Em 2003, B, residente do Interior da China, casou-se com C e teve uma filha. C faleceu em 2015 por doença. Em 2016, B encontrou-se com A, residente de Macau (seu antigo colega de escola primária), tendo eles trocado números de telefone e de WeChat. Posteriormente, A e B acordaram em ajudar B a obter o Bilhete de Identidade de Residente de Macau mediante casamento falso, tendo registado o casamento em Jiangmen em 2018 e obtido a certidão de casamento. De facto, A e B não tinham vontade de contrair casamento nem de viver juntos, pretendendo apenas requerer a fixação de residência em Macau para B com fundamento na reunião conjugal. Realizado o registo, A continuou a viver em Macau e B ficou no Interior da China. Em 2019, A apresentou à Direcção dos Serviços de Identificação o requerimento de alteração do estado civil, declarando B como seu cônjuge e anexando a cópia da certidão de casamento acima referida como comprovativo da relação conjugal dos dois. Em 2022, B apresentou dois requerimentos de autorização de residência junto do Corpo de Polícia de Segurança Pública de Macau, pedindo a autorização de residência em Macau para si e para a sua filha, respectivamente, com fundamento na reunião conjugal e na reunião de madrasta e filha. No mesmo ano, A e B entregaram à autoridade a cópia da referida certidão de casamento e a declaração de manutenção da relação conjugal / união de facto assinada por ambos, na qual declararam que mantinham a relação matrimonial legal e coabitavam. No entanto, após a verificação dos dados de migração e uma investigação profunda, o CPSP descobriu que era falsa a relação conjugal entre os dois, tendo revelado posteriormente o caso. O Ministério Público deduziu acusação contra A e B. Após o julgamento, o Tribunal Judicial de Base condenou A e B, pela prática, na co-autoria material, de um “crime de simulação e invocação de certos actos jurídicos para obtenção de autorizações”, p. e p. pelo art.º 78.º da Lei n.º 16/2021, respectivamente, na pena de 2 anos e 6 meses de prisão, suspensa na sua execução por 3 anos.

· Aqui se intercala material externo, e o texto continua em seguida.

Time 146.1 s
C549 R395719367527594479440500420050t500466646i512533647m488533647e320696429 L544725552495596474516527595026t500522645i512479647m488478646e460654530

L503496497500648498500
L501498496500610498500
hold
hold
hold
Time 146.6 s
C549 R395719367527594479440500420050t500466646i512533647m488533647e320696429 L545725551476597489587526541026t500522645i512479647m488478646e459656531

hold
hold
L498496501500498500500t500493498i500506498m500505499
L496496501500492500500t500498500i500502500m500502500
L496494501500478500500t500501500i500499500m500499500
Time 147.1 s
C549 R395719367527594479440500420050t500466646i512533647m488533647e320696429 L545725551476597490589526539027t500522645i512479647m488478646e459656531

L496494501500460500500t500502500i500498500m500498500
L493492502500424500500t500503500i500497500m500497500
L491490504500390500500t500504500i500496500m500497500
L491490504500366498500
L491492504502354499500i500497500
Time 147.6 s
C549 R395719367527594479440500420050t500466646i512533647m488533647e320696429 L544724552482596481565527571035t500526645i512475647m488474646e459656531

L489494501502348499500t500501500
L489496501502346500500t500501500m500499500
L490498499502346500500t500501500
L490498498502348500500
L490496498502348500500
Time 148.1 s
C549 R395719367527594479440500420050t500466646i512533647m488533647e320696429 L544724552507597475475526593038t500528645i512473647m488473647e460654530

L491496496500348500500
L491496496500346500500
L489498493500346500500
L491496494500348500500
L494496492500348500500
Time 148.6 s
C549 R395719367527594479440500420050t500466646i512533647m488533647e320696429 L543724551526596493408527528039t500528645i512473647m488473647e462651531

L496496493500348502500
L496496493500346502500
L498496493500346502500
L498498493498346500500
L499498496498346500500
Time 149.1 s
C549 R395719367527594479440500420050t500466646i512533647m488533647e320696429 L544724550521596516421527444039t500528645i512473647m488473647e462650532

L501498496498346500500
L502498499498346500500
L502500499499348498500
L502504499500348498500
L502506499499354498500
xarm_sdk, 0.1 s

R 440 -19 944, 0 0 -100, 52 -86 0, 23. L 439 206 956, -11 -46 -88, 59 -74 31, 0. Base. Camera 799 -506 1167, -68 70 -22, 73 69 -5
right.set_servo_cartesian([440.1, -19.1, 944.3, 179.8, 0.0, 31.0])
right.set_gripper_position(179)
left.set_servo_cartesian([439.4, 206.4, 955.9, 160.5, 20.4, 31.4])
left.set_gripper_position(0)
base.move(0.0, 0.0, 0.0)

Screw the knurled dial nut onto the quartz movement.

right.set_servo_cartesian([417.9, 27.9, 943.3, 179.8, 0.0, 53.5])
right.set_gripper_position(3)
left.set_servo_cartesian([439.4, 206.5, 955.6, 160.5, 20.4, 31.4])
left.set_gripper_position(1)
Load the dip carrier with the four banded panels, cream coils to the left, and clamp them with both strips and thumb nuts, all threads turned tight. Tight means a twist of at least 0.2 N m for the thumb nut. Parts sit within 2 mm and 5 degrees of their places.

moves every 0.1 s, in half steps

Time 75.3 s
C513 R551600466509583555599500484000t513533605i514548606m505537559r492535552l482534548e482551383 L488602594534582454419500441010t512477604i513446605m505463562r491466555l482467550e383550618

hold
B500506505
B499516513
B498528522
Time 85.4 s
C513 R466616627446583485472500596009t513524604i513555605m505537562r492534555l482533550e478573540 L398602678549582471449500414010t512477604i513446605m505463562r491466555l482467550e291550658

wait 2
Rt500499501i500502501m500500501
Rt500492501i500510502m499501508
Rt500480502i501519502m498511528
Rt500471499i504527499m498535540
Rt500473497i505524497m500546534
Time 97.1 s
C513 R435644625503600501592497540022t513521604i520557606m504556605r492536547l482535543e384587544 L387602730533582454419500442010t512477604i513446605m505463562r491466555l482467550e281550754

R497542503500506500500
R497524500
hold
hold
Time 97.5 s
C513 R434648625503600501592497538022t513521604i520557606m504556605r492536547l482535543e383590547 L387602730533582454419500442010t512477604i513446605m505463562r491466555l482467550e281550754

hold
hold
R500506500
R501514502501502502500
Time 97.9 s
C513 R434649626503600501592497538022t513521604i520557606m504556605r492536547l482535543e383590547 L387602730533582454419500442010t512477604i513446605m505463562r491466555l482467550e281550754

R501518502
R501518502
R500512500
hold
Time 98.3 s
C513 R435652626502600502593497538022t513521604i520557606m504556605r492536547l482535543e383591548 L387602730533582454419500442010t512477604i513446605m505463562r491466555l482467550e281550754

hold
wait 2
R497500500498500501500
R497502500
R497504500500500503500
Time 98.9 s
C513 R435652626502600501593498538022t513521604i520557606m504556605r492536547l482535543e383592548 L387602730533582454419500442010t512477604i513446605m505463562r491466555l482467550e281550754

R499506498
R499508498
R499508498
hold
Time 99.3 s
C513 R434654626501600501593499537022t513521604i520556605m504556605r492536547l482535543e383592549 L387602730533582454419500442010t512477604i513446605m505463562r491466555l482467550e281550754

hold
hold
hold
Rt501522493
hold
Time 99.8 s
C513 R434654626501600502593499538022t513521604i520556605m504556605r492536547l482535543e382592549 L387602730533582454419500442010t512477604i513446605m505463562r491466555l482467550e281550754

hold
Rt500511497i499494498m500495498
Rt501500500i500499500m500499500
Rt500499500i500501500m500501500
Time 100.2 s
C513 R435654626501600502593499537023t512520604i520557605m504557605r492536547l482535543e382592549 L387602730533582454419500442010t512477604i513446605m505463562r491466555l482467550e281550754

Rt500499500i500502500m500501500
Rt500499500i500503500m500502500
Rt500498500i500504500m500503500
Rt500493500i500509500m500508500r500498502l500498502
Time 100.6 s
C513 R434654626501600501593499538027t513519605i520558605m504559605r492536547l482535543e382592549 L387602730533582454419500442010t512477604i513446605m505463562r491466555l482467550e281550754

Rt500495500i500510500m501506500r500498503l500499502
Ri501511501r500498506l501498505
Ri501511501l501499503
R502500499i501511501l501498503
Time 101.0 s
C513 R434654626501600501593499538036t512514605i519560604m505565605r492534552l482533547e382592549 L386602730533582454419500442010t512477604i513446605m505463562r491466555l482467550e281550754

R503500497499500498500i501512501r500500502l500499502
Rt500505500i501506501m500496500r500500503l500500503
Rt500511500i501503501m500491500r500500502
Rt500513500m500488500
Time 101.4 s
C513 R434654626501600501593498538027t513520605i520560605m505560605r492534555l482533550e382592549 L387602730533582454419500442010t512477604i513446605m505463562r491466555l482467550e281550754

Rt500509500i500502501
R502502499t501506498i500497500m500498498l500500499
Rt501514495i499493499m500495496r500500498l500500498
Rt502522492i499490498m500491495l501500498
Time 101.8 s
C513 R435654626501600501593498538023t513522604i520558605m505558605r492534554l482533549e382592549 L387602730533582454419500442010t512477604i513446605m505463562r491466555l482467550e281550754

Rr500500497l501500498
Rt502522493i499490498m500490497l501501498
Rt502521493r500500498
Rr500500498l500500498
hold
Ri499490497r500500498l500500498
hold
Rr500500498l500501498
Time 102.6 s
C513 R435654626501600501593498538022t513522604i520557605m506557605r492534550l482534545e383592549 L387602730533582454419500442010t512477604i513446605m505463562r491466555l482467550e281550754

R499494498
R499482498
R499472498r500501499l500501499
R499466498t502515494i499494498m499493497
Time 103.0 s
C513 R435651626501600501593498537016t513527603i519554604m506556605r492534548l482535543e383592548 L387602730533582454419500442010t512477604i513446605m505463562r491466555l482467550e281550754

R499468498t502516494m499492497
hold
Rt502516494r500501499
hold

Inconformados, recorreram A e B para o Tribunal de Segunda Instância, alegando que a decisão do Tribunal a quo padecia dos vícios de erro notório na apreciação da prova e de erro na aplicação da lei.
O Tribunal Colectivo do Tribunal de Segunda Instância conheceu do caso. Indicou o Tribunal Colectivo que os recorrentes apresentaram a versão dos factos relativa às provas nos autos apenas com base nas suas análises e opiniões pessoais, o que, porém, não impedia o Tribunal a quo de formar a sua convicção conforme as regras da experiência comum e o senso comum. Entendeu o Tribunal Colectivo que da análise sintética das provas resultou que os sentimentos e as relações entre os dois recorrentes eram anormais e distantes, a comunicação entre os dois se concentrava em ajudar B a obter o direito de residência, esta sensação de estranheza e distância não se coadunava com a forma de convívio dos cônjuges chineses invocada por eles, na realidade também faltava vestígio da vivência em comum dos cônjuges em geral, por isso, a convicção do Tribunal a quo não violou nenhuma regra da experiência comum ou senso comum. Quanto à alegação dos recorrentes do erro na aplicação da lei, no sentido de que as provas em causa não satisfaziam os requisitos constitutivos do crime previsto no art.º 78.º da Lei n.º 16/2021 e era violado o princípio in dubio pro reo, entendeu o Tribunal Colectivo que os recorrentes se limitavam a salientar a falta de prova directa a demonstrar o acordo de casamento falso ou a troca de interesses entre eles resultante da celebração do casamento falso, no entanto, o Tribunal a quo já deu uma fundamentação pormenorizada sobre isso, nem merecia censura a convicção, pelo que era evidente a inexistência de dúvida ou vício. Após a análise, o Tribunal Colectivo entendeu que as condutas dos dois recorrentes preencheram completamente os requisitos constitutivos do crime em causa e os factos dados como provados eram suficientes para constituir o crime imputado, não existindo margem de absolvição.
Face ao exposto, acordaram no Tribunal Colectivo do TSI em negar provimento ao recurso, mantendo-se a decisão do Tribunal a quo.
Cfr. Acórdão do Tribunal de Segunda Instância no Processo n.º 198/2025.